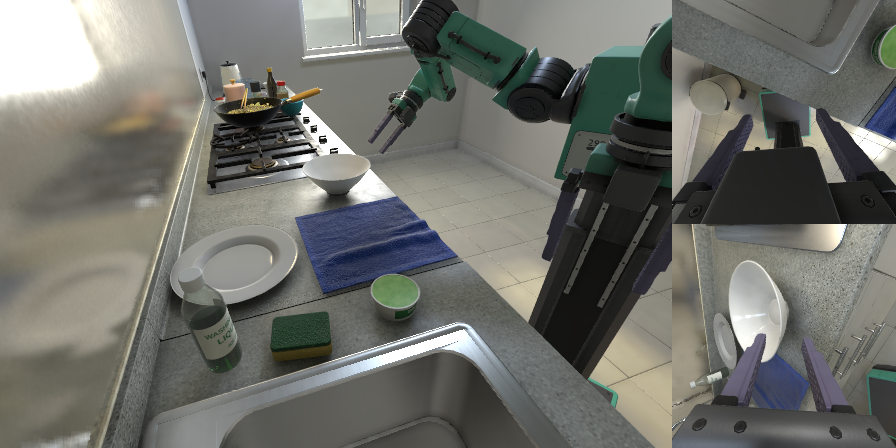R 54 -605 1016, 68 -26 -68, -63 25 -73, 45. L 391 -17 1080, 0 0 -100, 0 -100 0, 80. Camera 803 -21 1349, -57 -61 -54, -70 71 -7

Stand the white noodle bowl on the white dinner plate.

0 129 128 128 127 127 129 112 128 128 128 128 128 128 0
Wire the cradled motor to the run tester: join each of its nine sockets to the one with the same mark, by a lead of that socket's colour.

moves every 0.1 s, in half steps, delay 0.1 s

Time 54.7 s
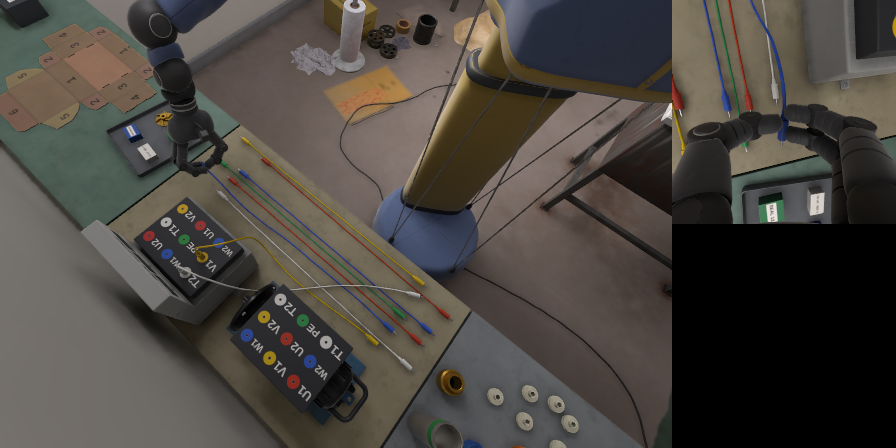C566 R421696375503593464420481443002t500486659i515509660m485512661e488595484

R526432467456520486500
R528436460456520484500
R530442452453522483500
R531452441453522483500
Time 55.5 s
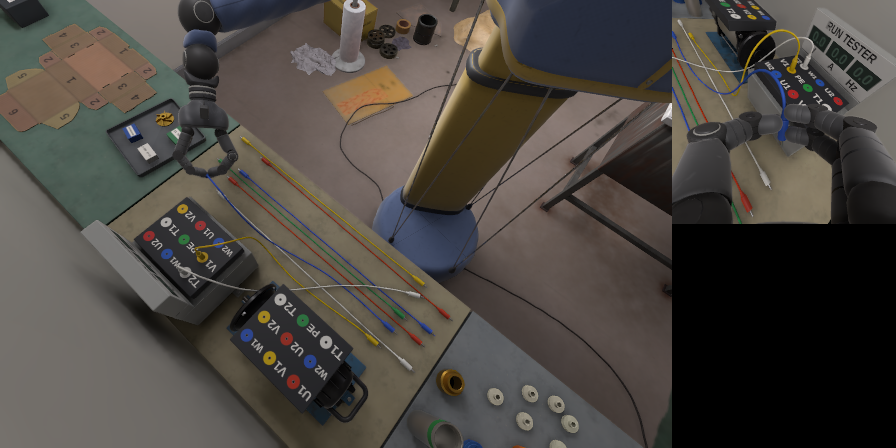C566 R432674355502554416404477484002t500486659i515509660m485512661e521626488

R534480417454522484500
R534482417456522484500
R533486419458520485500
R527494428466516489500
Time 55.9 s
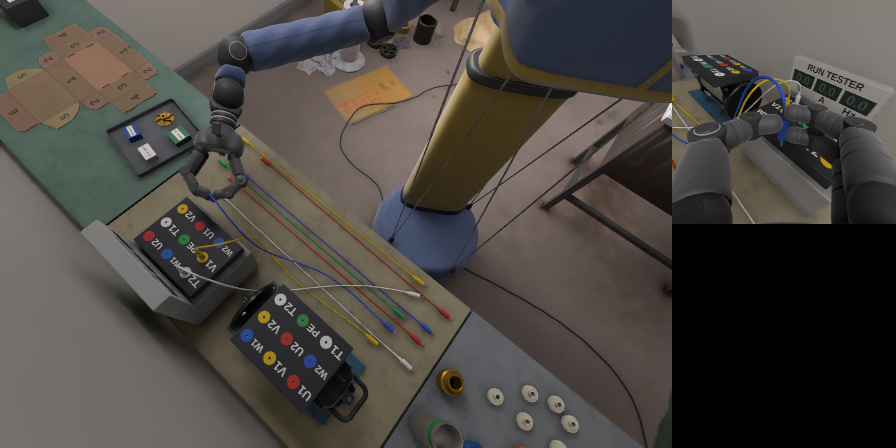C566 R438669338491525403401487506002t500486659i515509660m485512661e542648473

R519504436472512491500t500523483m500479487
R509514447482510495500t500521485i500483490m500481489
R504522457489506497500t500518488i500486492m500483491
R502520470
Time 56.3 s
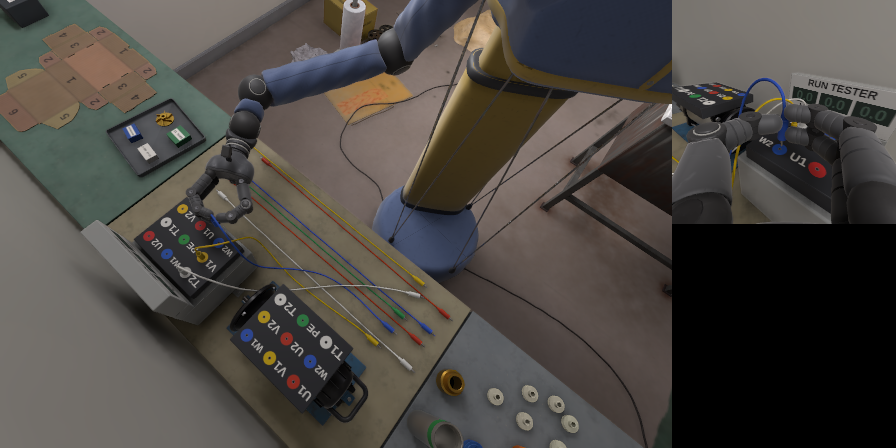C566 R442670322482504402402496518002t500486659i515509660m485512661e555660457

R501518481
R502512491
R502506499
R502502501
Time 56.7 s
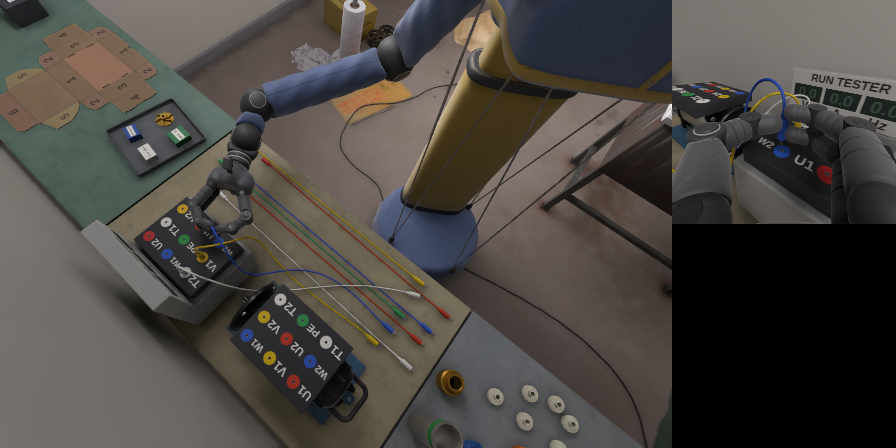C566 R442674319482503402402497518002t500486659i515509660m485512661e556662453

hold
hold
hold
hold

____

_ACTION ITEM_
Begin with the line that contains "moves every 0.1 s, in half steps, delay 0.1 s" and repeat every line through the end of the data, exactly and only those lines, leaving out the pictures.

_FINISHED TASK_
moves every 0.1 s, in half steps, delay 0.1 s

Time 54.7 s
C566 R421696375503593464420481443002t500486659i515509660m485512661e488595484

R526432467456520486500
R528436460456520484500
R530442452453522483500
R531452441453522483500
Time 55.5 s
C566 R432674355502554416404477484002t500486659i515509660m485512661e521626488

R534480417454522484500
R534482417456522484500
R533486419458520485500
R527494428466516489500
Time 55.9 s
C566 R438669338491525403401487506002t500486659i515509660m485512661e542648473

R519504436472512491500t500523483m500479487
R509514447482510495500t500521485i500483490m500481489
R504522457489506497500t500518488i500486492m500483491
R502520470
Time 56.3 s
C566 R442670322482504402402496518002t500486659i515509660m485512661e555660457

R501518481
R502512491
R502506499
R502502501
Time 56.7 s
C566 R442674319482503402402497518002t500486659i515509660m485512661e556662453

hold
hold
hold
hold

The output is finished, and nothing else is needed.